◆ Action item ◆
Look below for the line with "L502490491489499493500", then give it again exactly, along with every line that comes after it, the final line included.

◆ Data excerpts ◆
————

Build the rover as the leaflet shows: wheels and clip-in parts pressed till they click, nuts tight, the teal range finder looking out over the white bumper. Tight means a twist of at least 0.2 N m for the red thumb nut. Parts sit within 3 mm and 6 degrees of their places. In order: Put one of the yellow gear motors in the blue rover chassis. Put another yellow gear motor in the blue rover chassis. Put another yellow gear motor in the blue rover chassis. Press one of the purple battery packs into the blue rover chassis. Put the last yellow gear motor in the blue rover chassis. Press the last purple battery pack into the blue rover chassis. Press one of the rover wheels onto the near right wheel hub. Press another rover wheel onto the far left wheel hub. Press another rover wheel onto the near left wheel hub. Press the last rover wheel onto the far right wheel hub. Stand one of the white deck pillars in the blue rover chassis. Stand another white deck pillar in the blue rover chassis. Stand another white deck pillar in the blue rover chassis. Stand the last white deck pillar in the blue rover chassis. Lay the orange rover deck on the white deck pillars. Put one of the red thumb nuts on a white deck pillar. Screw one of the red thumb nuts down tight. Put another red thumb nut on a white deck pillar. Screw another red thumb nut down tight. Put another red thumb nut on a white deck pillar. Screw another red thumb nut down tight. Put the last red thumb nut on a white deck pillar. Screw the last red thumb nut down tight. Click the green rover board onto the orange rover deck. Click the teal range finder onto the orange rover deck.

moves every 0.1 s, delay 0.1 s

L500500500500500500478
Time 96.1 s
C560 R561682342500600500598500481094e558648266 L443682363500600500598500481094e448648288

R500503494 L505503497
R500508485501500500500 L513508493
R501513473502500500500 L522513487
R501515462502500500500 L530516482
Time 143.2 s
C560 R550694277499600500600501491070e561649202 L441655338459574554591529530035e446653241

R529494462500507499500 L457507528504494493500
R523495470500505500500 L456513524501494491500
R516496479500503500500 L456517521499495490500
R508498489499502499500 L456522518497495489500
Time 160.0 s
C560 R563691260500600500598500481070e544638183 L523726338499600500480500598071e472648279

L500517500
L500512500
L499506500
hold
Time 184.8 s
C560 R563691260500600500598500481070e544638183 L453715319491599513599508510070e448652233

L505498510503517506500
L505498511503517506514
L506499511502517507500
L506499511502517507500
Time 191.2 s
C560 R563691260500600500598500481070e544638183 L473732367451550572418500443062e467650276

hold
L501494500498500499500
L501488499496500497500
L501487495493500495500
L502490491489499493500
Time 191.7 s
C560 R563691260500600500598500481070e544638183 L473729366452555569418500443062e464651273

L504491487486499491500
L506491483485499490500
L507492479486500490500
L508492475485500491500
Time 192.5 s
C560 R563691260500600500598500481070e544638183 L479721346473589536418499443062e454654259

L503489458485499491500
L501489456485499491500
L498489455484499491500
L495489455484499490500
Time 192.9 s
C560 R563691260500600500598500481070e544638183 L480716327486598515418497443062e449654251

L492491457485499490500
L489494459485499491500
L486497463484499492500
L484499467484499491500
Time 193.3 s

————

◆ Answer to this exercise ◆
L502490491489499493500
Time 191.7 s
C560 R563691260500600500598500481070e544638183 L473729366452555569418500443062e464651273

L504491487486499491500
L506491483485499490500
L507492479486500490500
L508492475485500491500
Time 192.5 s
C560 R563691260500600500598500481070e544638183 L479721346473589536418499443062e454654259

L503489458485499491500
L501489456485499491500
L498489455484499491500
L495489455484499490500
Time 192.9 s
C560 R563691260500600500598500481070e544638183 L480716327486598515418497443062e449654251

L492491457485499490500
L489494459485499491500
L486497463484499492500
L484499467484499491500
Time 193.3 s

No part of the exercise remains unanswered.